CTAGE: Curvature-Based Topology-Aware Graph Embedding for Learning Molecular Representations
Yili Chen, Zhengyu Li, Zheng Wan, Hui Yu, Xian Wei

TL;DR
This paper introduces CTAGE, a graph embedding method that uses k-hop Ricci curvature to incorporate 3D structural information into molecular graph representations, enhancing property prediction without increasing computational complexity.
Contribution
The novel use of k-hop Ricci curvature in graph neural networks effectively captures spatial structural information in molecular graphs, improving predictive performance.
Findings
Node curvature improves molecular property prediction accuracy.
k-hop Ricci curvature reflects molecular structure-function relationships.

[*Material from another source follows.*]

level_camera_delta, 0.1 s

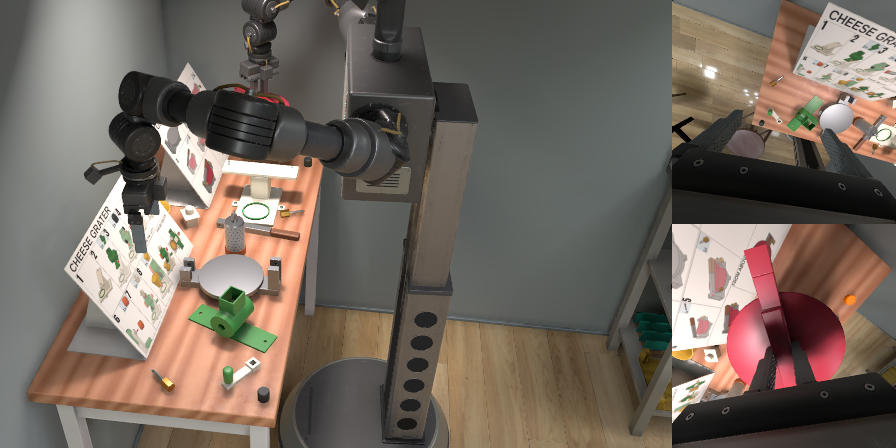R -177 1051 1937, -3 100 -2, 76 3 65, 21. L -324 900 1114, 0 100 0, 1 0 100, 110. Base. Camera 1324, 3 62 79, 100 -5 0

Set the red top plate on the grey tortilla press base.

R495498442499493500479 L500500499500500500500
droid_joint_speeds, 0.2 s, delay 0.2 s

Method maintains simplicity and efficiency of GNNs.
Abstract
AI-driven drug design relies significantly on predicting molecular properties, which is a complex task. In current approaches, the most commonly used feature representations for training deep neural network models are based on SMILES and molecular graphs. While these methods are concise and efficient, they have limitations in capturing complex spatial information. Recently, researchers have recognized the importance of incorporating three-dimensional information of molecular structures into models. However, capturing spatial information requires the introduction of additional units in the generator, bringing additional design and computational costs. Therefore, it is necessary to develop a method for predicting molecular properties that effectively combines spatial structural information while maintaining the simplicity and efficiency of graph neural networks. In this work, we propose…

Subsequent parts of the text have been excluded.